I'm attempting to read the following JSON file ("my_file.json") into R, which contains the following:
[{"id":"484","comment":"They call me "Bruce""}]
using the jsonlite package (0.9.12), the following fails:
library(jsonlite)
fromJSON(readLines('~/my_file.json'))
receiving an error:
"Error in parseJSON(txt) : lexical error: invalid char in json text.
84","comment":"They call me "Bruce""}]
(right here) ------^"
Here is the output from R escaping of the file:
readLines('~/my_file.json')
"[{\"id\":\"484\",\"comment\":\"They call me \"Bruce\"\"}]"
Removing the quotes around "Bruce" solves the problem, as in:
my_file.json
[{"id":"484","comment":"They call me Bruce"}]
But what is the issue with the escapement?
In R strings literals can be defined using single or double quotes.
e.g.
s1 <- 'hello'
s2 <- "world"
Of course, if you want to include double quotes inside a string literal defined using double quotes you need to escape (using backslash) the inner quotes, otherwise the R code parser won't be able to detect the end of the string correctly (the same holds for single quote).
e.g.
s1 <- "Hello, my name is \"John\""
If you print (using cat
¹) this string on the console, or you write this string on a file you will get the actual "face" of the string, not the R literal representation, that is :
> cat("Hello, my name is \"John\"")
Hello, my name is "John"
The json parser, reads the actual "face" of the string, so, in your case json reads :
[{"id":"484","comment":"They call me "Bruce""}]
not (the R literal representation) :
"[{\"id\":\"484\",\"comment\":\"They call me \"Bruce\"\"}]"
That being said, also the json parser needs double-quotes escaping when you have quotes inside strings.
Hence, your string should be modified in this way :
[{"id":"484","comment":"They call me \"Bruce\""}]
If you simply modify your file by adding the backslashes you will be perfectly able to read the json.

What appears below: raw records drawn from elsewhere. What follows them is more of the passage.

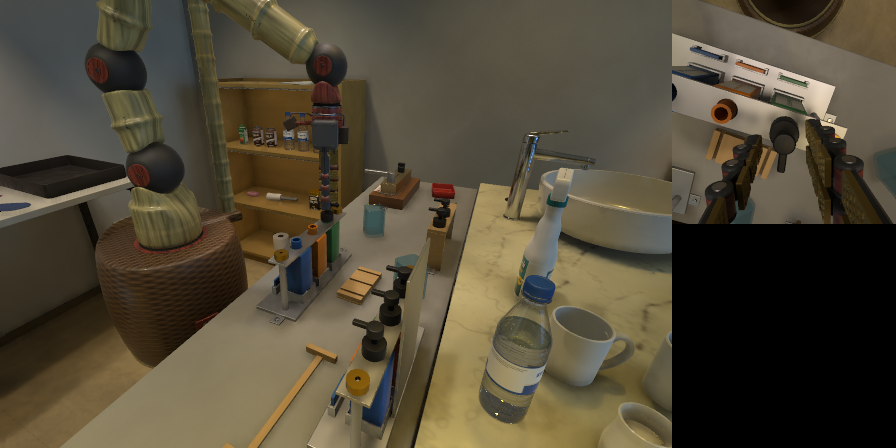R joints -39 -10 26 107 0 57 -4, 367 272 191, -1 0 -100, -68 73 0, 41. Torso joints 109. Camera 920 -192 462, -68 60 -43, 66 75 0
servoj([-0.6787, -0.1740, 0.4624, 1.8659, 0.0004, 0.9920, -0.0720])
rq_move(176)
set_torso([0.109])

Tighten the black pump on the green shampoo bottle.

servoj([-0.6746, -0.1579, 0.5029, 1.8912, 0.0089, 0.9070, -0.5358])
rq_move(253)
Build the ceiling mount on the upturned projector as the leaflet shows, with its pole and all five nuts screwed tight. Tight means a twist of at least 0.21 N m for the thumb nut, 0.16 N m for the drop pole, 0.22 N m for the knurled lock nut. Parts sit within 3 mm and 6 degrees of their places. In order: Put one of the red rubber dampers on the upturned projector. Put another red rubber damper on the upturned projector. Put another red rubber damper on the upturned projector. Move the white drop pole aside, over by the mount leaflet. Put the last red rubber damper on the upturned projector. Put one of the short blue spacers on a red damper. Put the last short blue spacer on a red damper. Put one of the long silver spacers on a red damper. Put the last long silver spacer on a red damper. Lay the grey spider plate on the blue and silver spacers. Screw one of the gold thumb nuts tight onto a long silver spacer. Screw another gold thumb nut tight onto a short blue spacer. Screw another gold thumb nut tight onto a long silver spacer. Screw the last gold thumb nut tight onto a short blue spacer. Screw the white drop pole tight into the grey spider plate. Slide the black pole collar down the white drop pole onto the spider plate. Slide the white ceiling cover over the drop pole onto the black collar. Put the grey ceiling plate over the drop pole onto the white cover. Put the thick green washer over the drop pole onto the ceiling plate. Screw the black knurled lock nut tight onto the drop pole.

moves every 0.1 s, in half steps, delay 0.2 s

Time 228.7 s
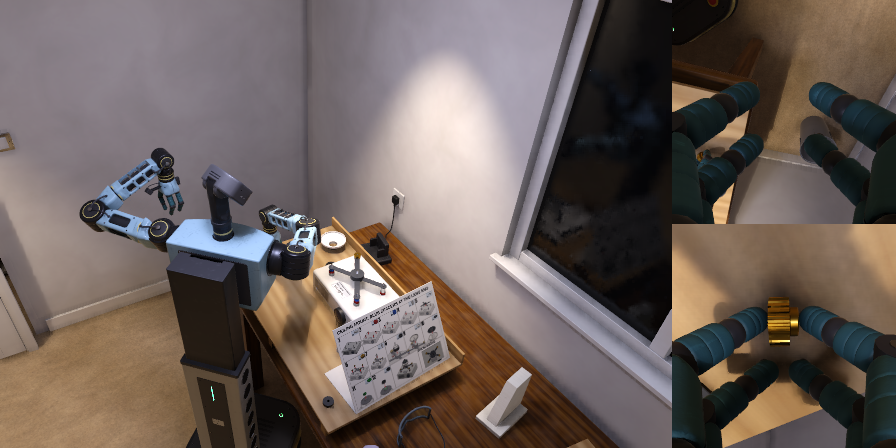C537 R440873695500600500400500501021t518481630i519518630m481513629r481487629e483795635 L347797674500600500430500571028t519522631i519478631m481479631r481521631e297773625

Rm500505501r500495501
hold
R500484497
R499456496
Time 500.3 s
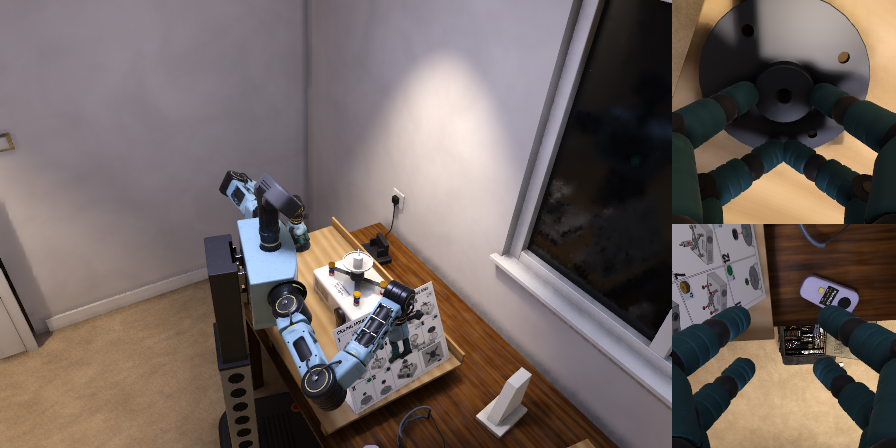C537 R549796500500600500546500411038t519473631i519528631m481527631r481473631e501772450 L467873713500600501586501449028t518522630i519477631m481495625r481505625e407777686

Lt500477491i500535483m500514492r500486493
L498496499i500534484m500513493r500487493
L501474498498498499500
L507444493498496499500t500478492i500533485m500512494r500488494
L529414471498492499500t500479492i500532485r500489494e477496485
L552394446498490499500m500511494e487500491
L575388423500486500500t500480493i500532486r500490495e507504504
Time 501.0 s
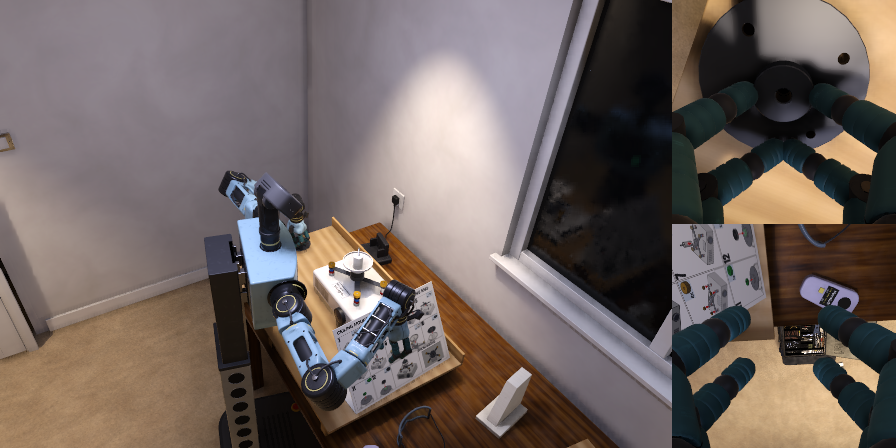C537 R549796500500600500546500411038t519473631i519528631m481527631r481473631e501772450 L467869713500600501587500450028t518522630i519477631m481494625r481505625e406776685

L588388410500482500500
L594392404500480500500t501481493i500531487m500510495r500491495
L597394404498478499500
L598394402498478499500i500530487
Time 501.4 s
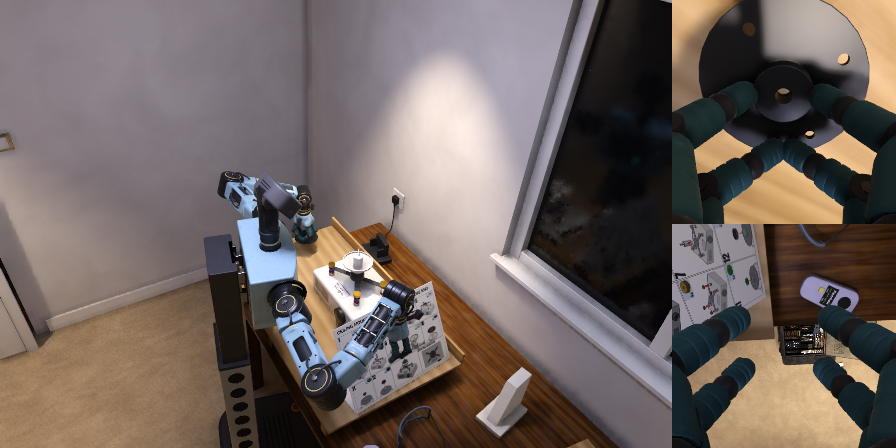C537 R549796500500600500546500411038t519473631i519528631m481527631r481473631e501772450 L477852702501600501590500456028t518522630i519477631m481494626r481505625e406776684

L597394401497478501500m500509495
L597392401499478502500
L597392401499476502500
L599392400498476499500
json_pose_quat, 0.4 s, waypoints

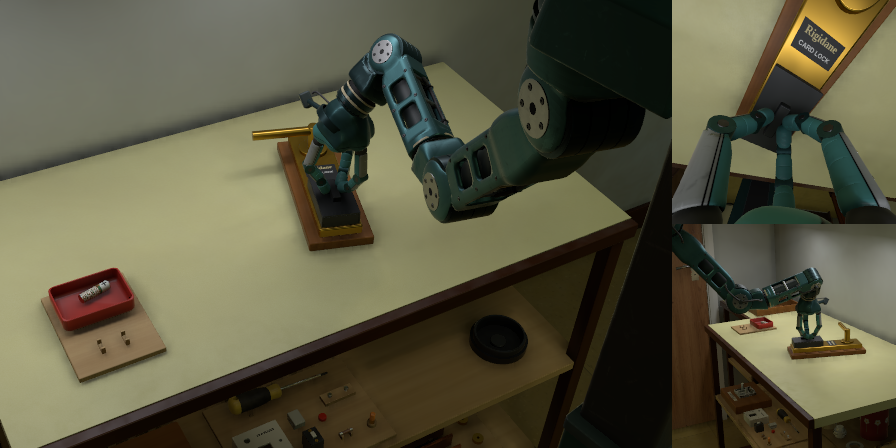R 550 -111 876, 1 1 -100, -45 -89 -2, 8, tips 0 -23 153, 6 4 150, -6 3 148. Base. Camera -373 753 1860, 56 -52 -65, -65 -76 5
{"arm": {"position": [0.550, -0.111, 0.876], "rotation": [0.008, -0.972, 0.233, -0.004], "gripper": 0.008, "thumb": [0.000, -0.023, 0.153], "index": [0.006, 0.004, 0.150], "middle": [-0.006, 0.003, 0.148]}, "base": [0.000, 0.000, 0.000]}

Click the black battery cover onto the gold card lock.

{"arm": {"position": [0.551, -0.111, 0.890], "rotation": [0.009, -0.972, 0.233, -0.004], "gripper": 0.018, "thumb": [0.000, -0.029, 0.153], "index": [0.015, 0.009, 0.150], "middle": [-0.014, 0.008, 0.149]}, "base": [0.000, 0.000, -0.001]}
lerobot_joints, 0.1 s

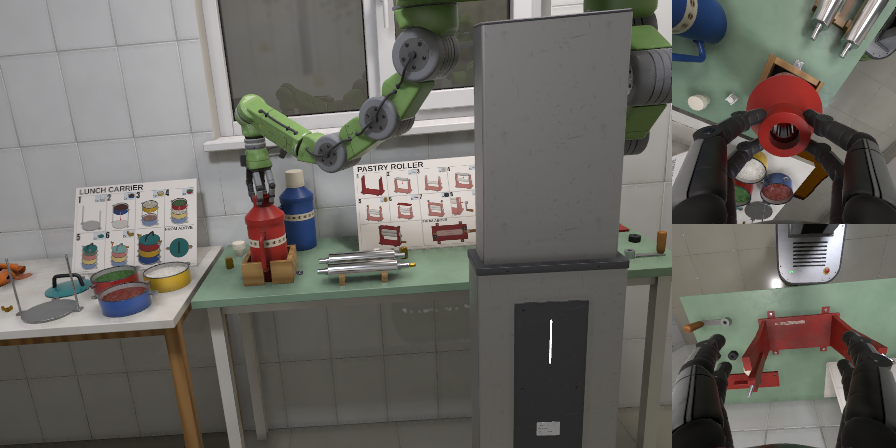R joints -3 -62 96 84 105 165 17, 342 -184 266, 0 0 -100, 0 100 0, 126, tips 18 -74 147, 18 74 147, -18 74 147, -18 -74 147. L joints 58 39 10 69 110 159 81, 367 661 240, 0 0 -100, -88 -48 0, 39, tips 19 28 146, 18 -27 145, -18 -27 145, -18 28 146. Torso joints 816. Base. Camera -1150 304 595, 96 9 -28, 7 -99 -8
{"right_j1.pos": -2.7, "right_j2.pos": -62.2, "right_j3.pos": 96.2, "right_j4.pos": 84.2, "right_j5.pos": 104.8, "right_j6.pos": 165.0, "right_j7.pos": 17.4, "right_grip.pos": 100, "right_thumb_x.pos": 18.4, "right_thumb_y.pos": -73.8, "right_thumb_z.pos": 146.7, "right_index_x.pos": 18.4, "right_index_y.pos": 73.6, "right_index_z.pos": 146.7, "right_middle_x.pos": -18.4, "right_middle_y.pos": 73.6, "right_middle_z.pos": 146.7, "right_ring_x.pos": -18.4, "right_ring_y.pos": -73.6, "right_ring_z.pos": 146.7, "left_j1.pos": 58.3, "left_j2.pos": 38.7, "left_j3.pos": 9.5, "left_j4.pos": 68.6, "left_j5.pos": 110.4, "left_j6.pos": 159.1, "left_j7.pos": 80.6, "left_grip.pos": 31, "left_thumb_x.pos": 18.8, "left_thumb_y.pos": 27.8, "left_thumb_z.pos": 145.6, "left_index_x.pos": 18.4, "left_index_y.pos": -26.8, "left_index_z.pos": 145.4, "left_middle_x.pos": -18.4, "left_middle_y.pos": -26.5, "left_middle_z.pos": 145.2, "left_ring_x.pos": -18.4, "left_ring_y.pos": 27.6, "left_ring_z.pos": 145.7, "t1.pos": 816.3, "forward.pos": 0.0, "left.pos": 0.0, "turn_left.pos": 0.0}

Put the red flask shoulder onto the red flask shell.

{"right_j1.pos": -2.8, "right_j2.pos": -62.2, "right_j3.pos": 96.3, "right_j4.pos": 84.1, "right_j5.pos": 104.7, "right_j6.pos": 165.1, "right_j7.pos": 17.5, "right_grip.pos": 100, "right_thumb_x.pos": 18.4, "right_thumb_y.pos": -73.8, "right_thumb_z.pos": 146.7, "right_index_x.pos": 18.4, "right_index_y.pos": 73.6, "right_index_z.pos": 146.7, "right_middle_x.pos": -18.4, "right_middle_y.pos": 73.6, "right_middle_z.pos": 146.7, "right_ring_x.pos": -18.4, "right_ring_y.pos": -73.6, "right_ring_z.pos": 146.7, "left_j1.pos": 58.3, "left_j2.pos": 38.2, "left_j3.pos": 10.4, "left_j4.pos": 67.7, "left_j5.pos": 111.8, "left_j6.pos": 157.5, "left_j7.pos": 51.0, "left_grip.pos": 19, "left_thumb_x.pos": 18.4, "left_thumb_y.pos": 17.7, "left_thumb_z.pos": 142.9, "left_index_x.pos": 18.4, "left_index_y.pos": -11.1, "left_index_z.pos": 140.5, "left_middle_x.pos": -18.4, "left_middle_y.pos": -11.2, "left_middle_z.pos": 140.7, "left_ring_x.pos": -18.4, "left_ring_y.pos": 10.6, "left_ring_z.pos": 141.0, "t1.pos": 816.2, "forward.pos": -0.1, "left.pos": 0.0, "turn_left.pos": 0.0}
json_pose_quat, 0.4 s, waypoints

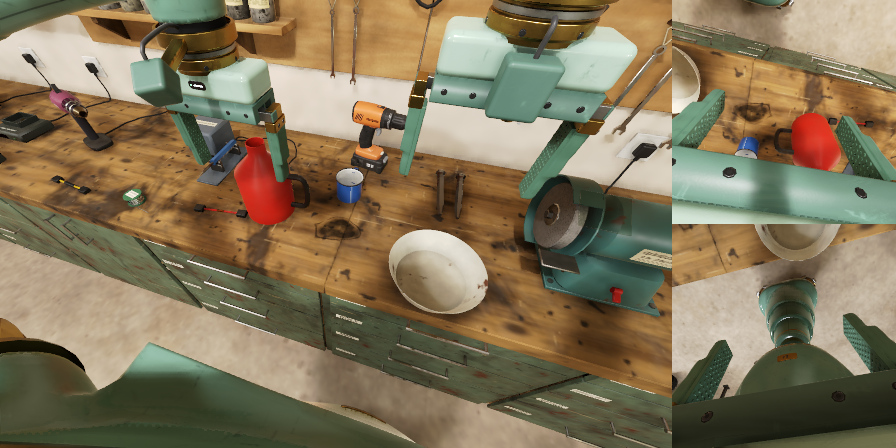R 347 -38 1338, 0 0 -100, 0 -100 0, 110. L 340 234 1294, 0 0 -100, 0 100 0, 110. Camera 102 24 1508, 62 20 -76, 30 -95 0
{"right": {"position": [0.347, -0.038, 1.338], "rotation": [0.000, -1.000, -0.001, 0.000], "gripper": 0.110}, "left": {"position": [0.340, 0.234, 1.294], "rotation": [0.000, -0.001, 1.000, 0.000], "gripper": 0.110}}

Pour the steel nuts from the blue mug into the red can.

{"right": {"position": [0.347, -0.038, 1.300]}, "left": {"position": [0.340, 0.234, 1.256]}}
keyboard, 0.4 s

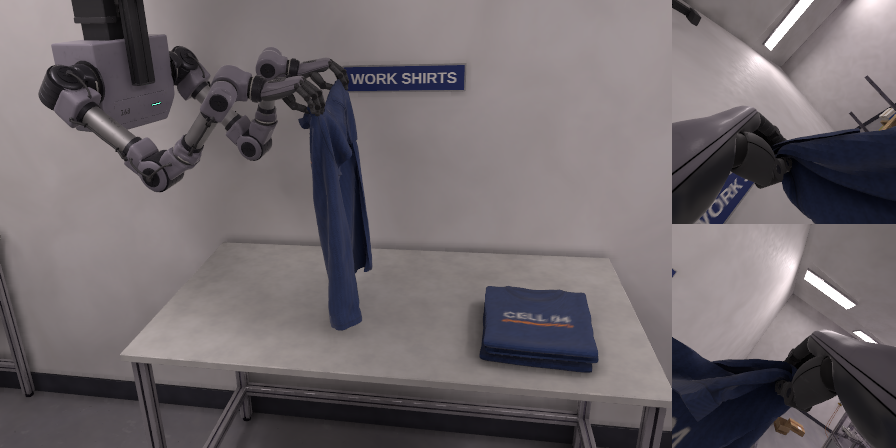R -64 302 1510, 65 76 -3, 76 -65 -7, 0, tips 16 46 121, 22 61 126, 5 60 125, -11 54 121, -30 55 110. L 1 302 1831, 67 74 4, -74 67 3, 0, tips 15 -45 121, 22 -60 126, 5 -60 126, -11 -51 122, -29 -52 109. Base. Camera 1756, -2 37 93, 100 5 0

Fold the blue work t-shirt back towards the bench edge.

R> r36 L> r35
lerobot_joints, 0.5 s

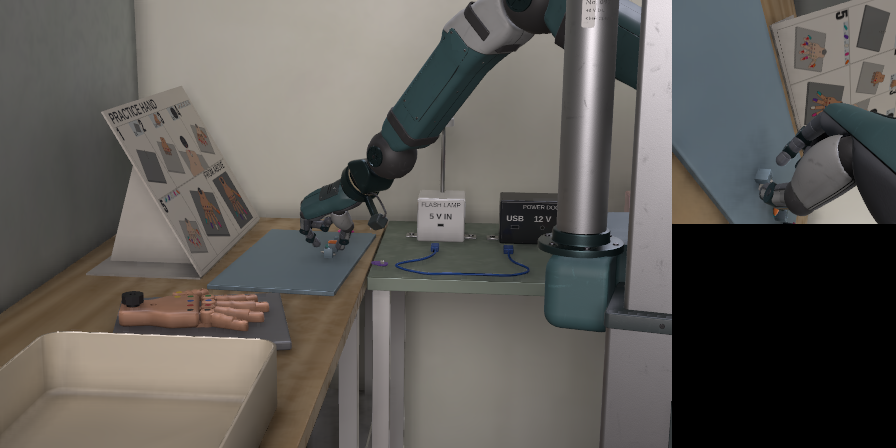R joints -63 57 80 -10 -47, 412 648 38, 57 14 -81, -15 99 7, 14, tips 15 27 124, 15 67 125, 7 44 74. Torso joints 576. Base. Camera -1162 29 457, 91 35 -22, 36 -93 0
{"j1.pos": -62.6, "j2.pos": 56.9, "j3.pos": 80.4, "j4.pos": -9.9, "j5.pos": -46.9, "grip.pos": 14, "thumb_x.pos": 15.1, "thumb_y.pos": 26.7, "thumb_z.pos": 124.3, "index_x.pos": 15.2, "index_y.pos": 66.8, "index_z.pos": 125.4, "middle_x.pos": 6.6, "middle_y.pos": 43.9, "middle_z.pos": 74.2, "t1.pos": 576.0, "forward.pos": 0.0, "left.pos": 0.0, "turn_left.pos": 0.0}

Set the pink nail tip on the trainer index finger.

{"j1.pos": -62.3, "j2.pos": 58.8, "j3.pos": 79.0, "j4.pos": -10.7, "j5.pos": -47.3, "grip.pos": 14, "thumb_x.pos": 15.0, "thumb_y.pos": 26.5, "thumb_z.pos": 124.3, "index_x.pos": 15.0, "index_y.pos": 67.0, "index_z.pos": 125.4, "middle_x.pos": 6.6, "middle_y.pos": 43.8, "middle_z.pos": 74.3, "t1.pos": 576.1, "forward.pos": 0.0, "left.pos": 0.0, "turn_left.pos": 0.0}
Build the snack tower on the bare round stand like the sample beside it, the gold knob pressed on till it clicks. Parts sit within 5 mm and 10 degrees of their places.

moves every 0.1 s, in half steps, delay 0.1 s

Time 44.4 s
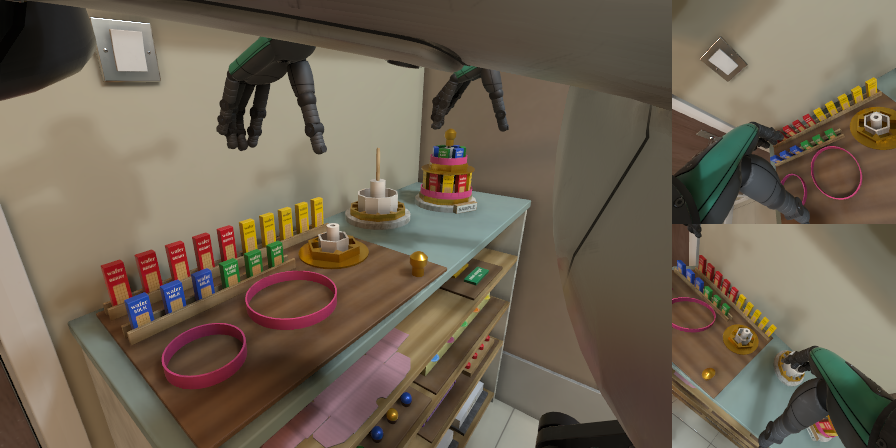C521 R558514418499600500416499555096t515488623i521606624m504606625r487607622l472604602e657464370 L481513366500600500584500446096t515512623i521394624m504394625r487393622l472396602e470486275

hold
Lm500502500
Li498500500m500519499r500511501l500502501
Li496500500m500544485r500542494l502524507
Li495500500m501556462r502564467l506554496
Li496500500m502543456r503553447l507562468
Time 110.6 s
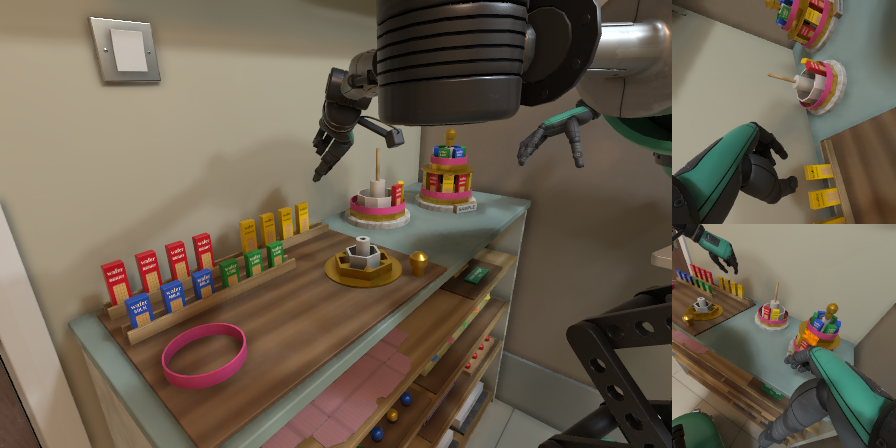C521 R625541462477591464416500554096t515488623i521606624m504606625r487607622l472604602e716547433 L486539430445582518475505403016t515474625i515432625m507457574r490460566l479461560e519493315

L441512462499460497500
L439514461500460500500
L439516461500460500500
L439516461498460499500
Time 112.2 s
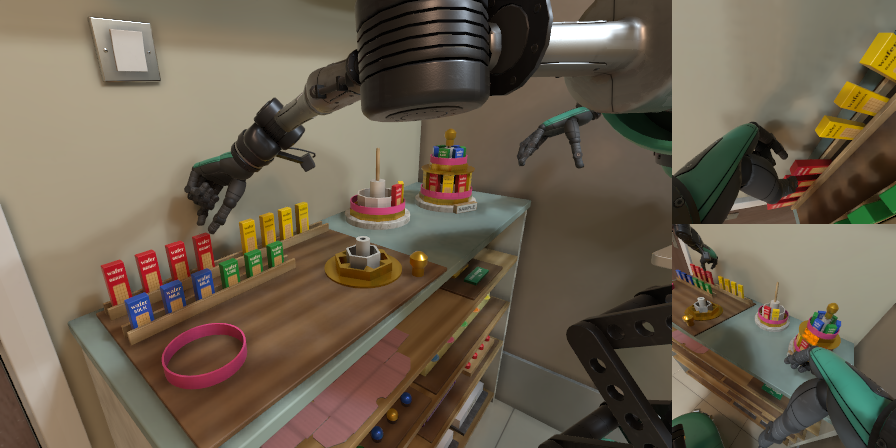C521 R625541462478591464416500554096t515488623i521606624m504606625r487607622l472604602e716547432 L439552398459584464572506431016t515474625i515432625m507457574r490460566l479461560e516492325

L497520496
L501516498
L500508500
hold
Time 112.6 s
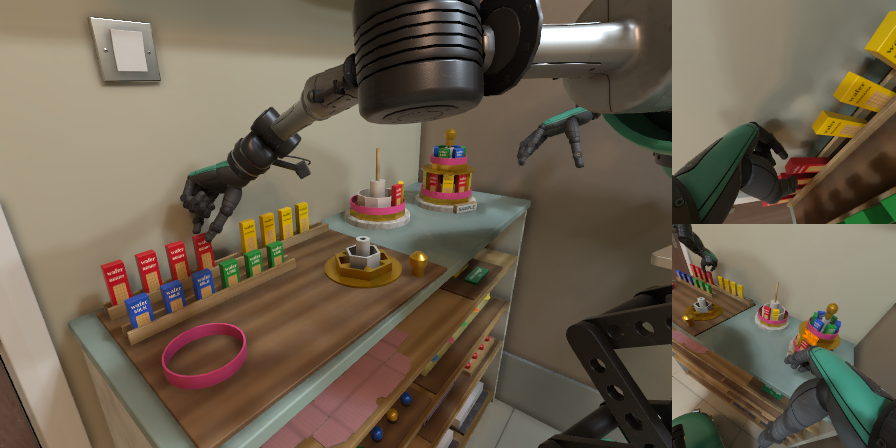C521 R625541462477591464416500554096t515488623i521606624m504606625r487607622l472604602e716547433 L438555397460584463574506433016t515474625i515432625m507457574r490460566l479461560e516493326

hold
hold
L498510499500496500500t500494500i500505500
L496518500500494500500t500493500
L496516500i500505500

Note that the corresponding R literal representation of that string would be :
"[{\"id\":\"484\",\"comment\":\"They call me \\\"Bruce\\\"\"}]"
in fact, this works :
> fromJSON("[{\"id\":\"484\",\"comment\":\"They call me \\\"Bruce\\\"\"}]")
id comment
1 484 They call me "Bruce"
¹
the default R print
function (invoked also when you simply press ENTER on a value) returns the corresponding R string literal. If you want to print the actual string, you need to use print(quote=F,stringToPrint)
, or cat
function.
EDIT (on @EngrStudent comment on the possibility to automatize quotes escaping) :
Json parser cannot do quotes escaping automatically.
I mean, try to put yourself in the computer's shoes and image you should parse this (unescaped) string as json: { "foo1" : " : "foo2" : "foo3" }
I see at least three possible escaping giving a valid json:
{ "foo1" : " : \"foo2\" : \"foo3" }
{ "foo1\" : " : "foo2\" : \"foo3" }
{ "foo1\" : \" : \"foo2" : "foo3" }
As you can see from this small example, escaping is really necessary to avoid ambiguities.
Maybe, if the string you want to escape has a really particular structure where you can recognize (without uncertainty) the double-quotes needing to be escaped, you can create your own automatic escaping procedure, but you need to start from scratch, because there's nothing built-in.